Acute Bacterial Meningitis: Immediate Diagnosis and Treatment
This patient presenting with meningeal inflammation, back pain, and flu-like symptoms requires immediate empirical antibiotic therapy for suspected acute bacterial meningitis within 1 hour of presentation, as delay in treatment is strongly associated with increased mortality and poor neurological outcomes. 1, 2
Immediate Actions (Within First Hour)
Stabilization and Assessment
- Stabilize airway, breathing, and circulation immediately as the highest priority 3
- Document Glasgow Coma Scale (GCS) score for prognostic value and monitoring 1, 3
- Obtain blood cultures within 1 hour of arrival, before antibiotics if possible 1, 2
- Assess for signs of severe sepsis or shock: rapidly evolving rash, limb ischemia, cardiovascular instability, delayed capillary refill, cold/dusky extremities 3
Critical Care Decision
- Involve intensive care teams immediately if the patient has: 3
- Rapidly evolving rash
- GCS ≤12
- Cardiovascular instability or severe sepsis
- Uncontrolled seizures
- Respiratory compromise
- Consider intubation for GCS <12 3
Diagnostic Approach
Lumbar Puncture Timing
Perform lumbar puncture within 1 hour of arrival ONLY if no contraindications exist. 1 If LP cannot be performed within 1 hour, commence antibiotics immediately after blood cultures and perform LP as soon as possible thereafter. 1
Contraindications to Immediate LP (Require CT First)
- Focal neurological signs 1
- Presence of papilledema 1
- Continuous or uncontrolled seizures 1
- GCS ≤12 1
- History of CNS disease (mass lesion, stroke, focal infection) 2
- Age ≥60 years 2
- Immunocompromise 2
Critical Point: If CT is indicated, administer antibiotics FIRST, then obtain CT, then perform LP only if no mass effect or elevated intracranial pressure is present. 2 Never delay antibiotics for imaging. 2
Empirical Antibiotic Therapy
Standard Adult Regimen (Age <60 years, Immunocompetent)
Administer immediately within 1 hour of presentation: 2, 3
- Ceftriaxone 2g IV every 12 hours 2, 3, 4
- OR Cefotaxime 2g IV every 6 hours 3
- PLUS Vancomycin 15-20 mg/kg IV every 8-12 hours 2, 3
Modified Regimen for High-Risk Patients (Age ≥60 or Immunocompromised)

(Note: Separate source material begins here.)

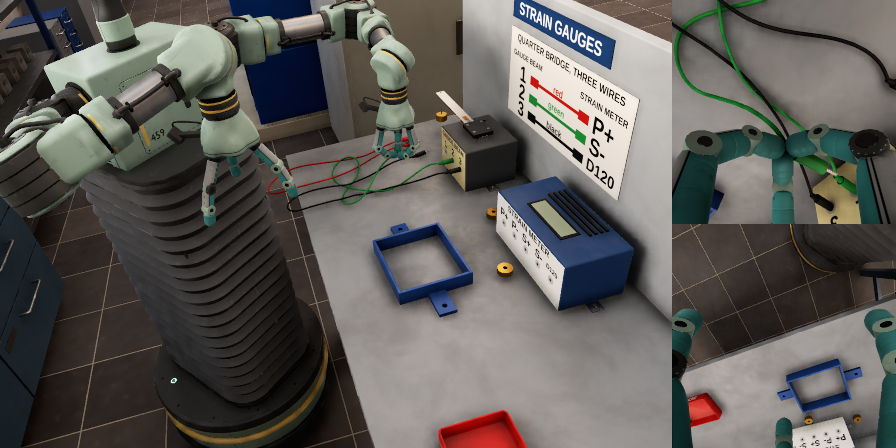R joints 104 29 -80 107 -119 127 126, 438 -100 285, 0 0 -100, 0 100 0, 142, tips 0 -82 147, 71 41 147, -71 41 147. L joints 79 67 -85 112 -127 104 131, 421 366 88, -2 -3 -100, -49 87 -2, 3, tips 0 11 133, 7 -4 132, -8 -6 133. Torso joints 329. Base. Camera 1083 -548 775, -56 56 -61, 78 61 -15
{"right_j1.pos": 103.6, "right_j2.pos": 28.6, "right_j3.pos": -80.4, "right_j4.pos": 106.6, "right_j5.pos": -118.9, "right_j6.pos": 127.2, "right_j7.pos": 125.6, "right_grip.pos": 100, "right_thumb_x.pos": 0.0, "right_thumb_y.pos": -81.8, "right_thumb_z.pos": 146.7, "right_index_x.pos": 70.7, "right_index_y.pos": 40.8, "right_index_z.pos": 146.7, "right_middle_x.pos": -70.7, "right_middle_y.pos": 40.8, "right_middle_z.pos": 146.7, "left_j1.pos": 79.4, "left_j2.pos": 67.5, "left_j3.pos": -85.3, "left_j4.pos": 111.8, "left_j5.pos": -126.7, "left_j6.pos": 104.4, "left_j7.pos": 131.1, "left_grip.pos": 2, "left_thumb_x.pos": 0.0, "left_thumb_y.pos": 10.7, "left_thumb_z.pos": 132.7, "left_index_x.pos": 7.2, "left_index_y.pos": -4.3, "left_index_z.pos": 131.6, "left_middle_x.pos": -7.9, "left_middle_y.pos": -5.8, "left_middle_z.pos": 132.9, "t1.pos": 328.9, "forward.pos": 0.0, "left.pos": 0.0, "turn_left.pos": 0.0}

- Amoxicillin 2g IV every 4 hours in addition to ceftriaxone and vancomycin 2, 3
- Risk factors for Listeria monocytogenes include: age >50 years, diabetes mellitus, immunosuppressive drugs, cancer, other immunocompromising conditions 2
Rationale for Empirical Coverage
- Streptococcus pneumoniae causes approximately 72% of bacterial meningitis in adults 5
- Neisseria meningitidis causes approximately 11% of cases 5
- Ceftriaxone provides excellent CSF penetration and covers both organisms 4, 6
- Vancomycin is essential for resistant pneumococcal strains 2, 5
Adjunctive Dexamethasone Therapy
Administer dexamethasone 10mg IV every 6 hours immediately before or simultaneously with the first antibiotic dose. 2, 3 This reduces mortality and neurological morbidity in pneumococcal meningitis. 2 Continue for 4 days if pneumococcal meningitis is confirmed or probable. 3
Important caveat: Stop dexamethasone if Listeria monocytogenes is confirmed, as it may worsen outcomes in listeria meningitis. 5
Infection Control Measures
Implement respiratory isolation immediately until meningococcal disease is excluded or the patient receives 24 hours of ceftriaxone. 3, 7 Use droplet precautions and surgical masks for close contact with respiratory secretions. 3, 7
Common Pitfalls to Avoid
Critical Errors That Increase Mortality
- Delaying antibiotics for imaging or LP in patients with severe sepsis, shock, or rapidly evolving rash 2, 3
- Even a 1-hour delay is associated with increased mortality 2
- Forgetting Listeria coverage in patients ≥60 years or immunocompromised 2, 3
- Listeria is not covered by ceftriaxone alone 2
- Inadequate dosing that fails to achieve adequate CSF penetration 2
- Not obtaining blood cultures before starting antibiotics 1, 2
- However, never delay antibiotics beyond 1 hour to obtain cultures 2
Fluid Resuscitation in Septic Patients
If the patient presents with predominantly sepsis or rapidly evolving rash: 1
- Give antibiotics immediately after blood cultures 1
- Commence fluid resuscitation with initial bolus of 500ml crystalloid 1
- Follow Surviving Sepsis guidelines 1
- Target mean arterial pressure ≥65 mmHg 3
- Use norepinephrine as first-line vasopressor if needed 3
- Do NOT perform LP at this time 1
Expected CSF Findings in Bacterial Meningitis
Bacterial meningitis typically shows: 2
- Elevated WBC (>2000/μL) 5
- Decreased glucose (<34.23 mg/dL or CSF:serum glucose ratio <0.4) 2, 5
- Elevated protein (>2.2 g/L) 5
- Neutrophilic or lymphocytic predominance 2
The presence of hypoglycorrhachia (low CSF glucose) is a critical distinguishing feature that mandates treating for bacterial meningitis first, as this finding strongly suggests bacterial etiology. 2
Duration of Therapy (Once Pathogen Identified)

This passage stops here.